I've submitted the final manuscript for a book with a reputed social science publisher. My publisher wants a list of people who might be willing to provide endorsement for the book.

Whom should I suggest? In particular, is it appropriate to suggest people I've been working with, for example my supervisors? On the one hand, they would not be neutral, but on the other hand, that seems to be precisely the point of an endorsement. Should I approach them myself before suggesting them to my publisher?

I'm not sure what exactly "endorsement" means, but I believe it's about writing one of these "blurbs" that you see on the back of some books. In any case, the purpose is for marketing, not for scientific review.

2 Answers 2


As publishing has also a commercial side, publishers do want to get their costs paid (and they hope for some profit). So, they want to ensure as good as possible that someone (libraries, institutes, ..) will buy the book. For that you need your endorsements. There is no problem in taking you supervisors for endorsement. However, I would advise you to personally ask them for their support. Furthermore, it would be helpful if you find some other people that may to the same - have you been to conferences, spoke with people - do you built up a personal network with other peers? If so, ask them. They should be well known people in the subject you are publishing, of course. Reputation sells.
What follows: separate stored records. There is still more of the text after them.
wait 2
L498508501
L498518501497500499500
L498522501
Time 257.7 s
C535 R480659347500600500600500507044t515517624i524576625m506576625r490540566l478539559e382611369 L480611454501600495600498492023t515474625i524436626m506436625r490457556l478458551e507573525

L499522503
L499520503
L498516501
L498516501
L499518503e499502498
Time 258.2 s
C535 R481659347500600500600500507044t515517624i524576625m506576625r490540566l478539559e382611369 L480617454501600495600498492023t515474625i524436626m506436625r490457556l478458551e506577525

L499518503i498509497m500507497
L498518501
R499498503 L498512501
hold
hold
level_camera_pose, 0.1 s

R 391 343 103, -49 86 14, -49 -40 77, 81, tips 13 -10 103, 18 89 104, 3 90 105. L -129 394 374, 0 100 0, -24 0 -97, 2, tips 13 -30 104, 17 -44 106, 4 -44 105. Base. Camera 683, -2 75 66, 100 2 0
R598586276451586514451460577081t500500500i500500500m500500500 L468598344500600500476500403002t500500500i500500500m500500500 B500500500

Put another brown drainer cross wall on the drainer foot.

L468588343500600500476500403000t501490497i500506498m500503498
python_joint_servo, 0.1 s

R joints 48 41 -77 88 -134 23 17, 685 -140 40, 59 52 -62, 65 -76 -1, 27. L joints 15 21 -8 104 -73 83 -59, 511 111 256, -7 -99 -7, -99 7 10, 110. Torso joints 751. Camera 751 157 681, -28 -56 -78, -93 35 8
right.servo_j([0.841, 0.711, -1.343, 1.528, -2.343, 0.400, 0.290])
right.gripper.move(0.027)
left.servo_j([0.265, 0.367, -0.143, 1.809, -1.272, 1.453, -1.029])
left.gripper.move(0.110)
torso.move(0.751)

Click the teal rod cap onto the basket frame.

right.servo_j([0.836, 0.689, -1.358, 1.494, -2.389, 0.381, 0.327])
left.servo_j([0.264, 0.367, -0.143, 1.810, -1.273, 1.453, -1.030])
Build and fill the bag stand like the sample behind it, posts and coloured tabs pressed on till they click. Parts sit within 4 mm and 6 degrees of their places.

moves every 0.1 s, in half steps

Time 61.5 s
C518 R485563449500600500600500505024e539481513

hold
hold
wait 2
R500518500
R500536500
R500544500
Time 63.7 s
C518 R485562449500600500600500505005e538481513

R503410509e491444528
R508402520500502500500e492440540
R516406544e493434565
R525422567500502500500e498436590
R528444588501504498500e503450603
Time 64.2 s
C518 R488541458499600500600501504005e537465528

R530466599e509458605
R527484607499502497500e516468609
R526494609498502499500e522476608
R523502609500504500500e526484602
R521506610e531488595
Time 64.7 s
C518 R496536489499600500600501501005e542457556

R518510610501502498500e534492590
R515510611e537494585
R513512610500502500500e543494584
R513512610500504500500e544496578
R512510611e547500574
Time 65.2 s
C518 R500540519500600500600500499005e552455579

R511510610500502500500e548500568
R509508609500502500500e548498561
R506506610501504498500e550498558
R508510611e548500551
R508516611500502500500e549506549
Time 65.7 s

An endorsement isn't necessarily the blurb at the back of the book - the blurb can also be written by the author. It can be a book review printed at the back of the book, or in some magazine or journal that is willing to publish it.

In general the more famous the endorser (or the magazine / journal), the better. Prestigious titles (e.g. "Astronomer Royal") or affiliations help also. It's OK to suggest your supervisors - endorsements are not neutral. As for approaching them first, you know your supervisors better than most people, so you can answer that best.